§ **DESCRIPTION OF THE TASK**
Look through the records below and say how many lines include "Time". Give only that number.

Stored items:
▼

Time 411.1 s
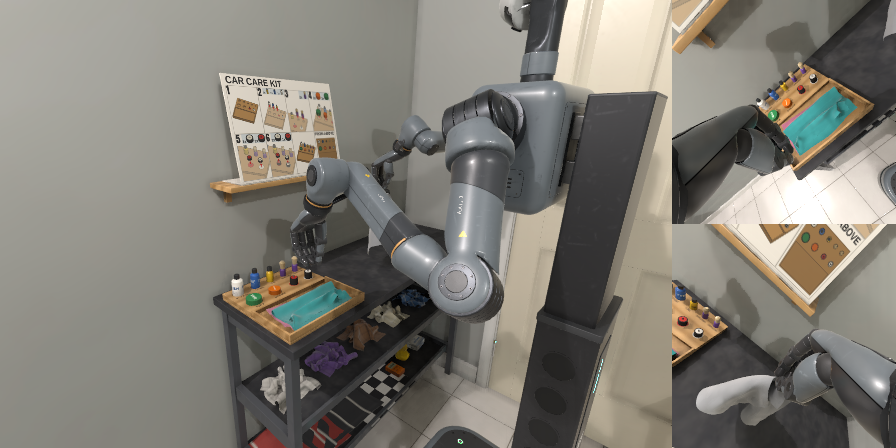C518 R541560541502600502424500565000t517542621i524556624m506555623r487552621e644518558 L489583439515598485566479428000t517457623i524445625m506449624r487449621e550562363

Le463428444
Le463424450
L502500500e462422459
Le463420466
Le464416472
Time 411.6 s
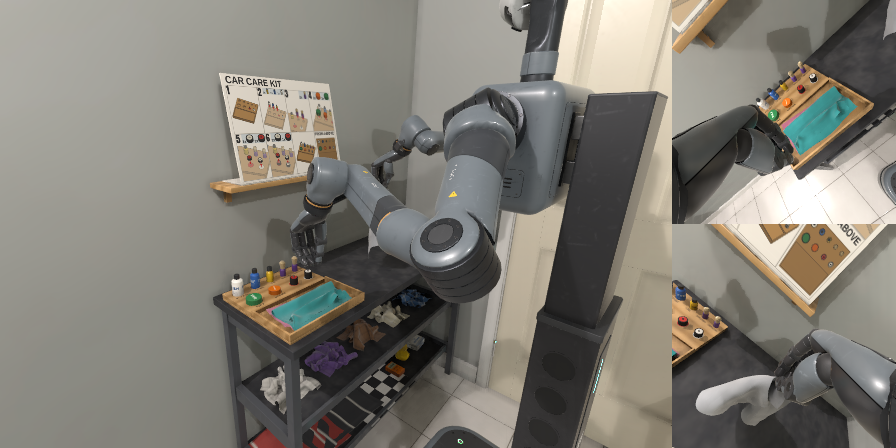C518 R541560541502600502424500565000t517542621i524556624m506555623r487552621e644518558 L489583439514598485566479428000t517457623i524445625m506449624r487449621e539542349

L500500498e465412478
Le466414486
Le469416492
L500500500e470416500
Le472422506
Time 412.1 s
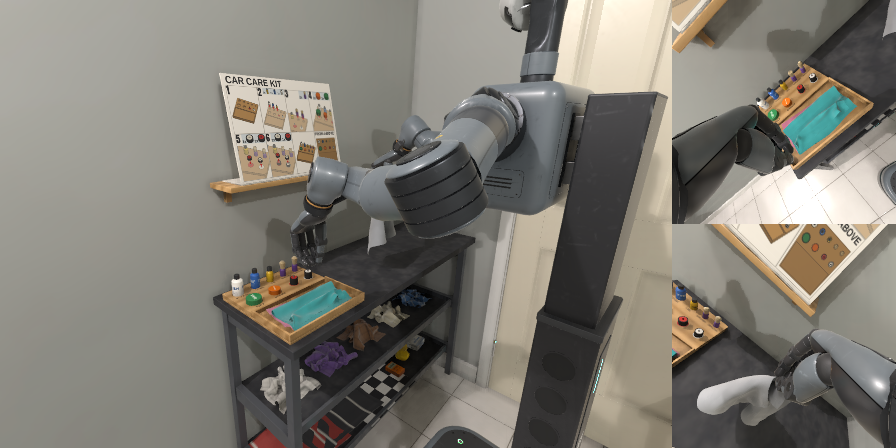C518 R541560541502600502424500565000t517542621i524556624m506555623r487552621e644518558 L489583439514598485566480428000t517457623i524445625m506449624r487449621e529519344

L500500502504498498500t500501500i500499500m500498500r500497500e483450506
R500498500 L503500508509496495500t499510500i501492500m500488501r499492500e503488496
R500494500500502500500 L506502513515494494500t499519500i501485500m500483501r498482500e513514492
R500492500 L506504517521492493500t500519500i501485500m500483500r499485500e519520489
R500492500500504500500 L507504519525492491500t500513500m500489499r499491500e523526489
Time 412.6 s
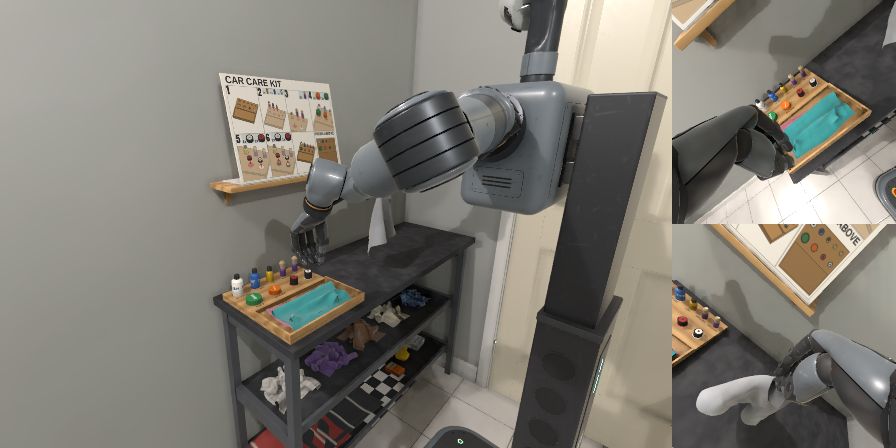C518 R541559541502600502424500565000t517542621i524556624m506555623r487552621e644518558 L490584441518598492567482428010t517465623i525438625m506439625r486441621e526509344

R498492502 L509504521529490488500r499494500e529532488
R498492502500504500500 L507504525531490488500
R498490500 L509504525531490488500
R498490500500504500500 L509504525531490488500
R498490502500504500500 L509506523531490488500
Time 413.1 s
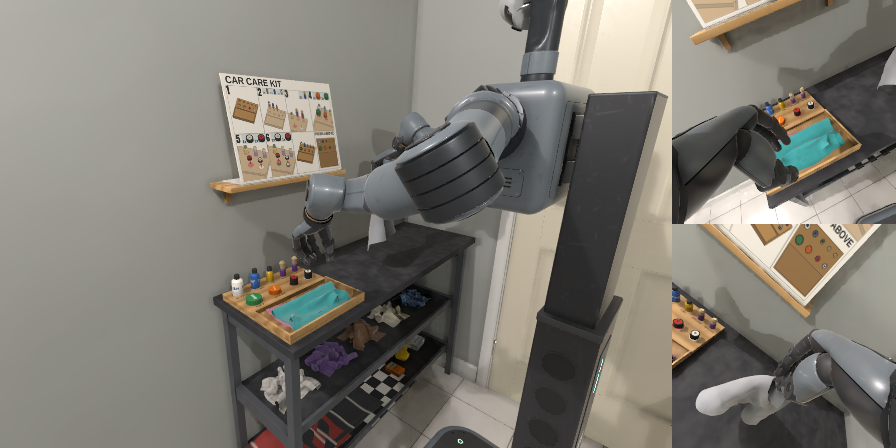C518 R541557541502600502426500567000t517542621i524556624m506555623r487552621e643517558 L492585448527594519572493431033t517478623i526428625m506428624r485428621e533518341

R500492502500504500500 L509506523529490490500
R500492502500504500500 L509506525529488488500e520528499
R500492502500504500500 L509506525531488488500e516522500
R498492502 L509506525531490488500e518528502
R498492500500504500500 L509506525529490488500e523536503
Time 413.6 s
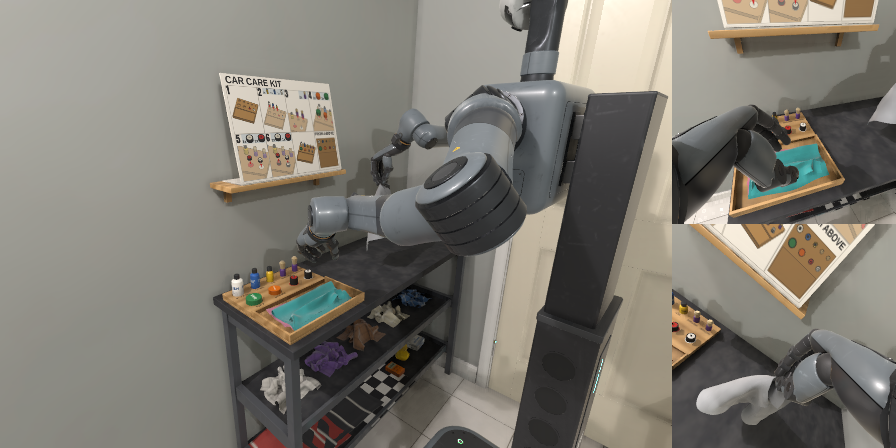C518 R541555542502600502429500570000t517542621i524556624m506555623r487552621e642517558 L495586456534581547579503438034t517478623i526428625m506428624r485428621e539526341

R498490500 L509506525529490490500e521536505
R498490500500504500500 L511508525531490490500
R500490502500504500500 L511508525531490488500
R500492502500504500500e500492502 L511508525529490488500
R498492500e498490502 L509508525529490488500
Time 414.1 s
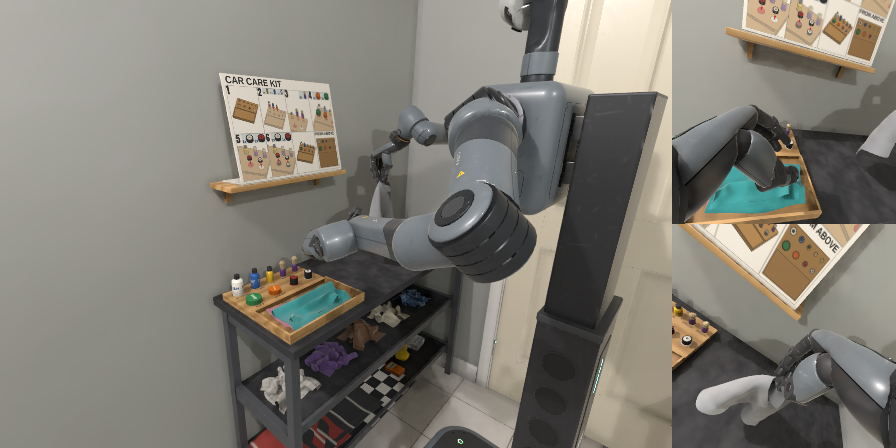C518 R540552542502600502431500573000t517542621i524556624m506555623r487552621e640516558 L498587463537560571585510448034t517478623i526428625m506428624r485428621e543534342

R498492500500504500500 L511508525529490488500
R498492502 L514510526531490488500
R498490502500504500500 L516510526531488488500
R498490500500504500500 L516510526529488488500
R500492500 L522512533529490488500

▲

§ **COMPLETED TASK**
7